Adversarial attacks (14:14)

And I think this notion leads very nicely into this other idea of adversarial attacks on neural nets. And the idea here is to take some data instance, for example, this image of a temple, which, you know, a standard CNN trained on image data can classify with very high accuracy, and then apply some perturbation to that image, such that when we take the result after that perturbation and now feed it back into our neural network, it generates a completely nonsensical prediction like ostrich about what is actually in that image. And so this is maybe a little bit shocking. Why is it doing this? And how is this perturbation being created to fool the network in such a way? How is this perturbation being created to fool the network in such a way? So remember when we're training our networks, we use gradient descent. And what that means is we have this objective function, j, that we're trying to optimize for. And what specifically we're trying to optimize is the set of weights, W, which means we fix our data and our labels and iteratively adjust our weights to optimize this objective function. And the way an adversarial example is created is kind of taking the opposite approach, where we now ask, how can we modify the input image, our data X, in order to increase the error in the network's prediction, to fool the network. And so we're trying to perturb and adjust X in some way by fixing the weights, fixing the labels, and iteratively changing X to generate a robust adversarial attack. And an extension of this was recently done by a group of students here at MIT, where they devised an algorithm for synthesizing adversarial examples that were robust to different transformations like changing the shape, scaling, color changes, etc. And what was really cool is they moved from beyond the 2D setting to the 3D setting, where they actually 3D printed physical objects that were designed to fool a neural network. And this was the first demonstration of actual adversarial examples that existed in the physical world, in the 3D world. And so here they 3D printed a bunch of these adversarial turtles, and when they fed images of these turtles to a neural network trained to classify these images, the network incorrectly classified these adversarial examples as rifles rather than turtles.
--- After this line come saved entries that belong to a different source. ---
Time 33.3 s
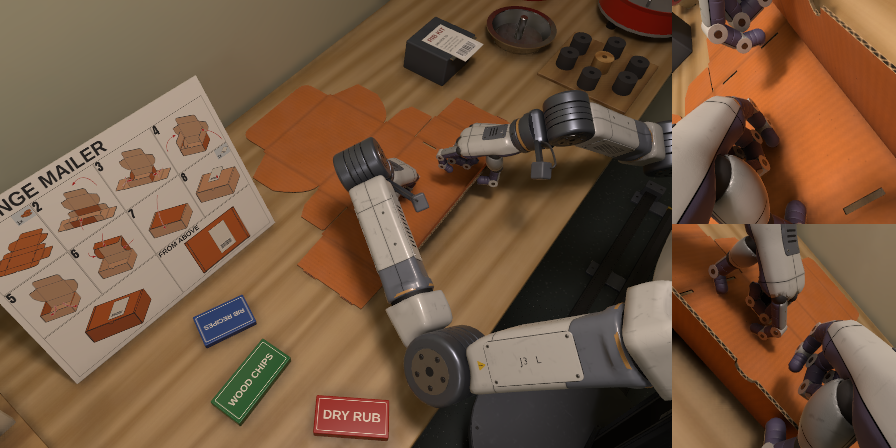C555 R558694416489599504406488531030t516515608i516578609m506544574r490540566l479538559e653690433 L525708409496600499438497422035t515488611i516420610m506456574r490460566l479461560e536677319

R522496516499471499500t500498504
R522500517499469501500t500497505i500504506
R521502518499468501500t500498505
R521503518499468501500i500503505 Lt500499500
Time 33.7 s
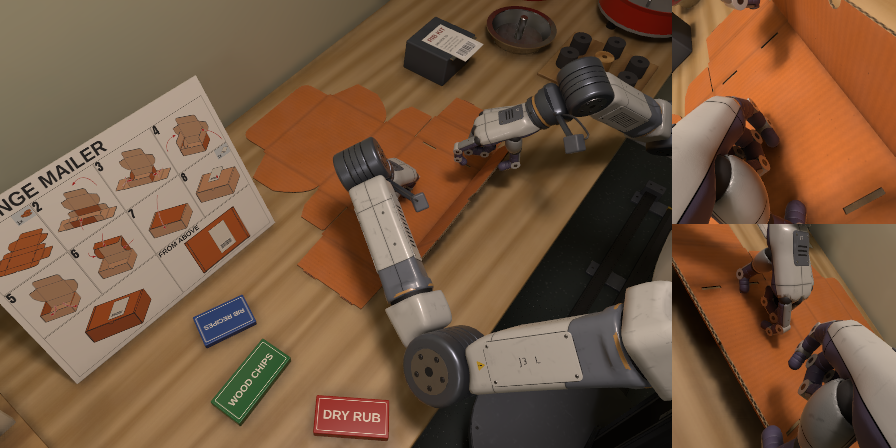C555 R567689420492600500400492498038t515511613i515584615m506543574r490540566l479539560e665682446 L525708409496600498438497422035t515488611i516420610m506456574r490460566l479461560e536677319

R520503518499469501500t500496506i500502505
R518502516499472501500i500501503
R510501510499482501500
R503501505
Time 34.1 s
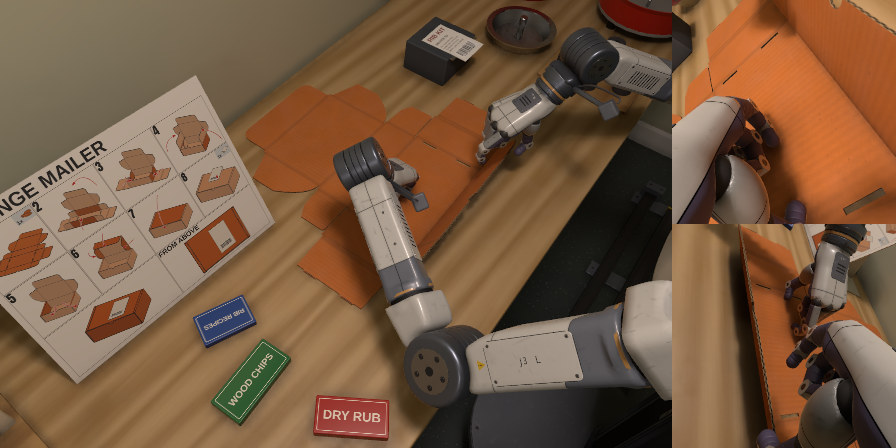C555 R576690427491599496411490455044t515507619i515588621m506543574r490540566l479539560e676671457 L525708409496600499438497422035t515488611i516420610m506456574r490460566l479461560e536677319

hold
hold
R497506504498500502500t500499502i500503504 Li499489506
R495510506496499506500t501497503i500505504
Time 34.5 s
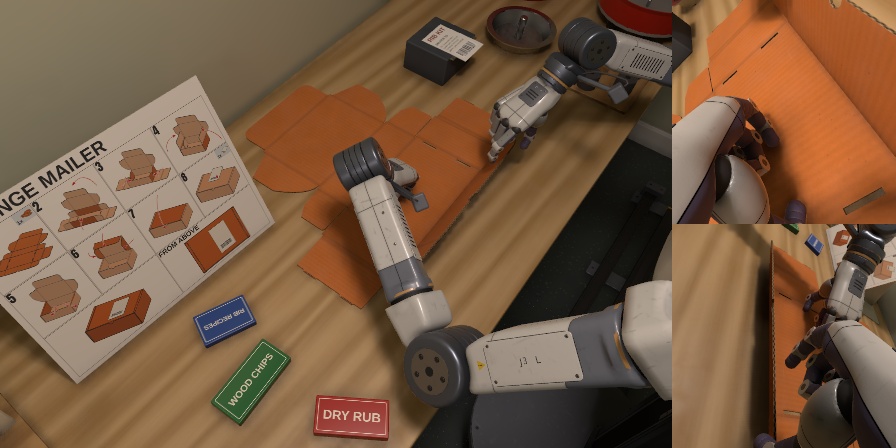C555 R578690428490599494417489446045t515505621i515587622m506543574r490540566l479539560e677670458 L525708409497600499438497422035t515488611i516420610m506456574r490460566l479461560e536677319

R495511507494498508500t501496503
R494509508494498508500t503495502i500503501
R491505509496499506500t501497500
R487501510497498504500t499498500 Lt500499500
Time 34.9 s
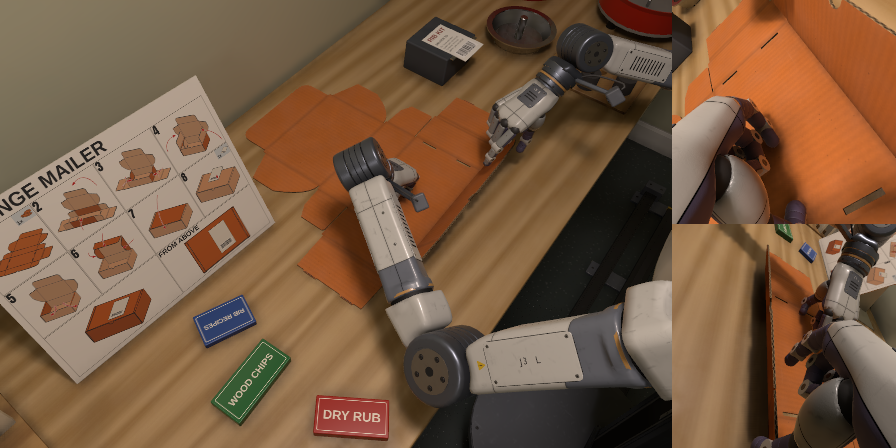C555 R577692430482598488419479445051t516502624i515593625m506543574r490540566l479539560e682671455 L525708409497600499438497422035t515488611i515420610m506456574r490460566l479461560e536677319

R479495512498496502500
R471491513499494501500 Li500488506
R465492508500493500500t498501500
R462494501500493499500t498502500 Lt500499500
Limitations summary (17:00)

And so this just gives you a taste of some of the limitations that exist for neural networks and deep learning. And other examples are listed here, including the fact that they can be subject to algorithmic bias, that they can be susceptible to these adversarial attacks, that they're extremely data hungry, and so on and so forth. And moving forward to the next half of this lecture, we're going to touch on three of these sets of limitations and how we can push research to sort of address some of these limitations. Specifically, we'll focus on how we can encode structure and prior domain knowledge into designing our network architecture. We'll talk about how we can represent uncertainty and understand when our model is uncertain or not confident in its predictions. And finally, how we can move past deep learning, where models are built to solve a single problem and potentially move towards building models that are capable to address many different tasks.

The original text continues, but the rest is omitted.